我正在尝试为9个输入功能实现隔离林 使用了来自的例子 http://scikit-learn.org/stable/auto_examples/ensemble/plot_isolation_forest.html#sphx-glr-auto-examples-ensemble-plot-isolation-forest-py

我的火车和测试装置有9个功能,因此我创建了相同特征尺寸的Xtrian和Xtest

X.shape 
(100, 9)
 >> X_train.shape
(200, 9)

我的代码:

print(__doc__)

import numpy as np
import matplotlib.pyplot as plt
from sklearn.ensemble import IsolationForest

rng = np.random.RandomState(42)

# Generate train data
X = 0.3 * rng.randn(100, 9)
X_train = np.r_[X + 2, X - 2]
# Generate some regular novel observations
X = 0.3 * rng.randn(20, 9)
X_test = np.r_[X + 2, X - 2]
# Generate some abnormal novel observations
X_outliers = rng.uniform(low=-4, high=4, size=(20, 9))

# fit the model
clf = IsolationForest(max_samples=100, random_state=rng)
clf.fit(X_train)
y_pred_train = clf.predict(X_train)
y_pred_test = clf.predict(X_test)
y_pred_outliers = clf.predict(X_outliers)

# plot the line, the samples, and the nearest vectors to the plane
xx, yy = np.meshgrid(np.linspace(-5, 5, 50), np.linspace(-5, 5, 50))
Z = clf.decision_function(np.c_[xx.ravel(), yy.ravel()])
Z = Z.reshape(xx.shape)

plt.title("IsolationForest")
plt.contourf(xx, yy, Z, cmap=plt.cm.Blues_r)

b1 = plt.scatter(X_train[:, 0], X_train[:, 1], c='white')
b2 = plt.scatter(X_test[:, 0], X_test[:, 1], c='green')
c = plt.scatter(X_outliers[:, 0], X_outliers[:, 1], c='red')
plt.axis('tight')
plt.xlim((-5, 5))
plt.ylim((-5, 5))
plt.legend([b1, b2, c],
           ["training observations",
            "new regular observations", "new abnormal observations"],
           loc="upper left")
plt.show()

但我收到错误

---------------------------------------------------------------------------

ValueError: Number of features of the model must match the input.
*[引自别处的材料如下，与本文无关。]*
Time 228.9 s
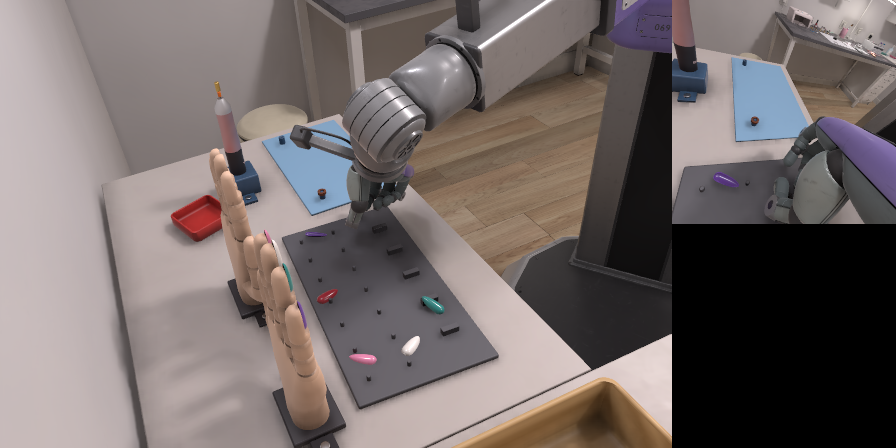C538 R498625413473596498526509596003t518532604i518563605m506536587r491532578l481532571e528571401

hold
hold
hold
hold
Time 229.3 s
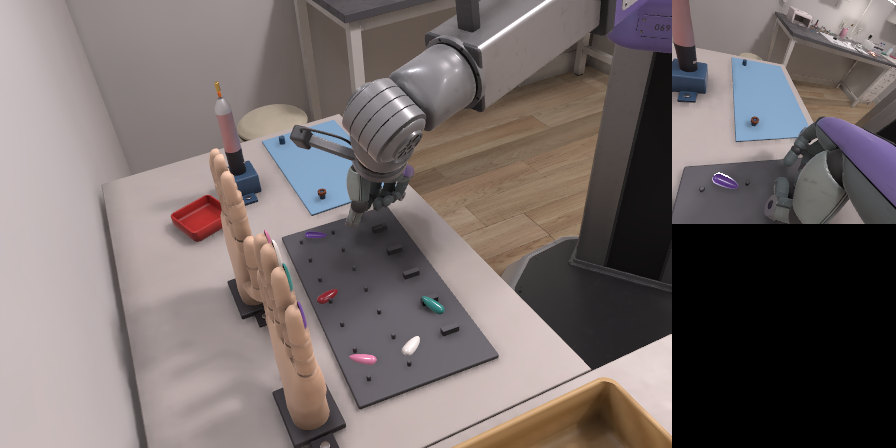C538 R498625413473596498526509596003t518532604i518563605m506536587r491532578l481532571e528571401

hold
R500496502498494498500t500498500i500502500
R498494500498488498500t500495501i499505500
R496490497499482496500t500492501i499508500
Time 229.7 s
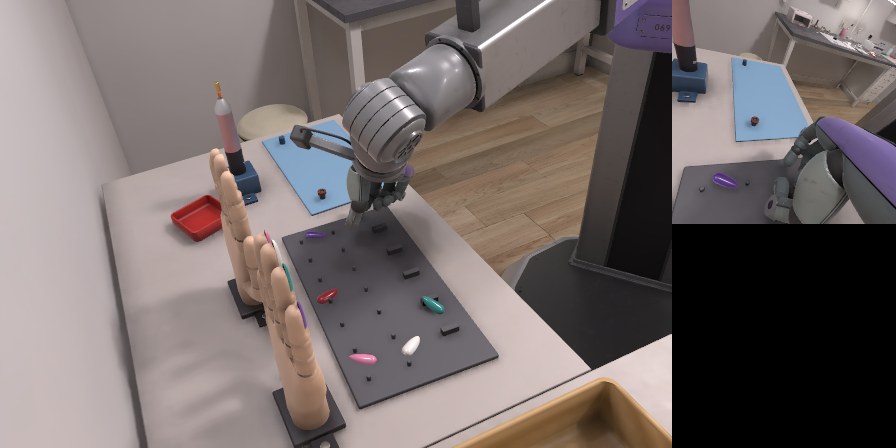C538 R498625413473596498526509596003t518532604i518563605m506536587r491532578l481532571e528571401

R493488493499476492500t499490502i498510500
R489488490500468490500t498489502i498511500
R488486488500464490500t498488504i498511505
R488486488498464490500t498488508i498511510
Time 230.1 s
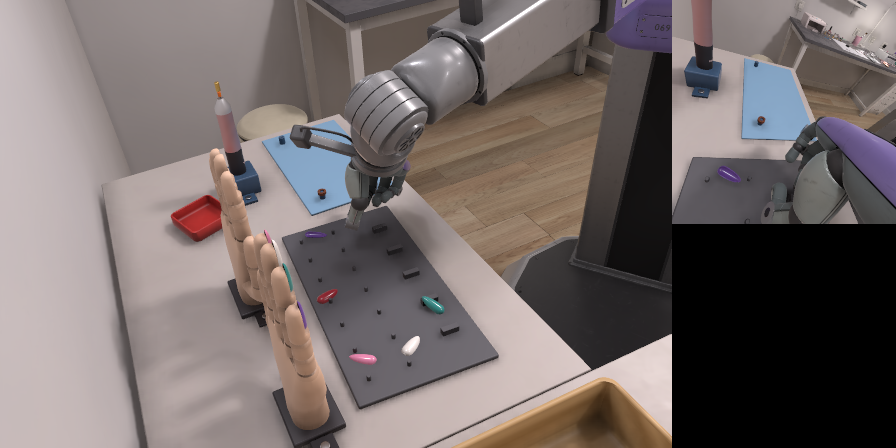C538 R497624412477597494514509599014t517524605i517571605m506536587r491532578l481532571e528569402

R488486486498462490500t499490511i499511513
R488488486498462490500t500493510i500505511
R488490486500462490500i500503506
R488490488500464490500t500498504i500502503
Model n_features is 9 and input n_features is 2

在我的情况下,我的错误显示:模型n_features为9,输入n_features为2

我在这里缺少的任何输入:

1 个答案:

答案 0 :(得分:2)

即使你已经适合具有9个特征的模型,代码的绘图部分仍然只假设两个维度,就像你正在处理的例子中的情况一样:

# plot the line, the samples, and the nearest vectors to the plane
xx, yy = np.meshgrid(np.linspace(-5, 5, 50), np.linspace(-5, 5, 50))
Z = clf.decision_function(np.c_[xx.ravel(), yy.ravel()])
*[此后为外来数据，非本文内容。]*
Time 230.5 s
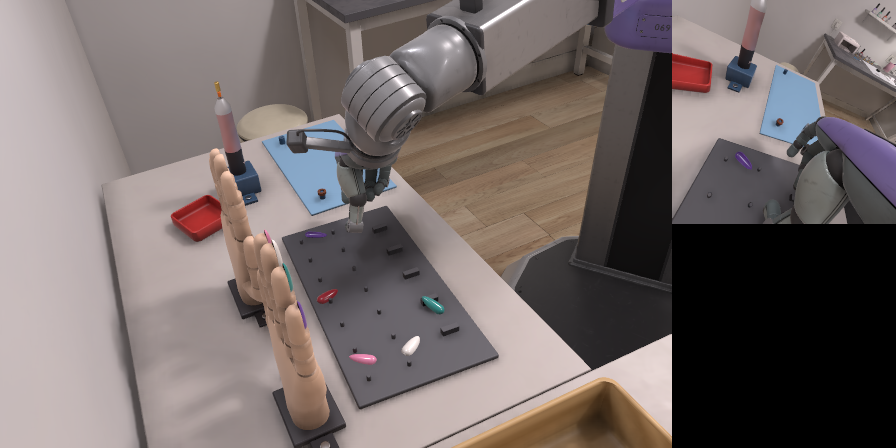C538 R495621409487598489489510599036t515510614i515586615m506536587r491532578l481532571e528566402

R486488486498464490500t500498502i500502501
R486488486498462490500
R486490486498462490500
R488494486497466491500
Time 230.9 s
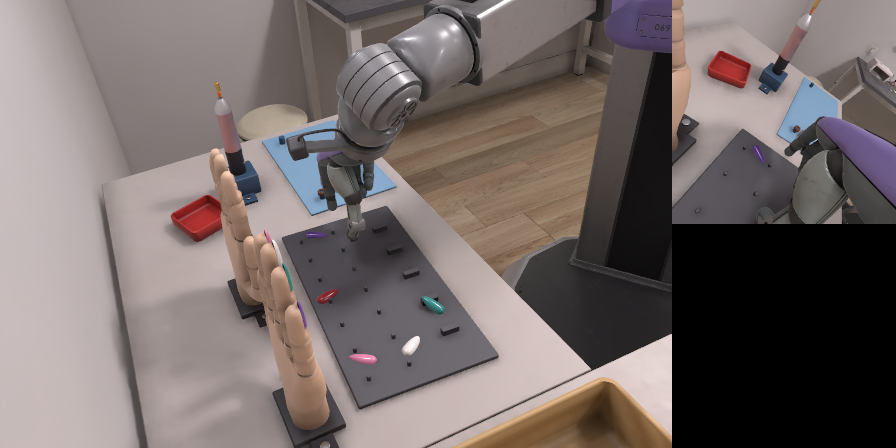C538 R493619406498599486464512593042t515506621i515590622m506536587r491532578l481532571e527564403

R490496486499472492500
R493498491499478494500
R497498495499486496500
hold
查看传递给np.c_()的{​​{1}}数组的形状:

clf.decision_function()

您收到错误是因为np.c_[xx.ravel(), yy.ravel()].shape (2500, 2) 期待9-D输入,但您只提供2-D数组。

分类器本身仍然可以毫无问题地访问。例如,您仍然可以使用clfdecision_function()方法,但是您将无法使用您要删除的代码绘制所有9个维度 - 它仅用于绘制2 -D。即使使用9个维度运行predict()也几乎肯定会抛出np.meshgrid() - 请参阅this discussion了解更多信息。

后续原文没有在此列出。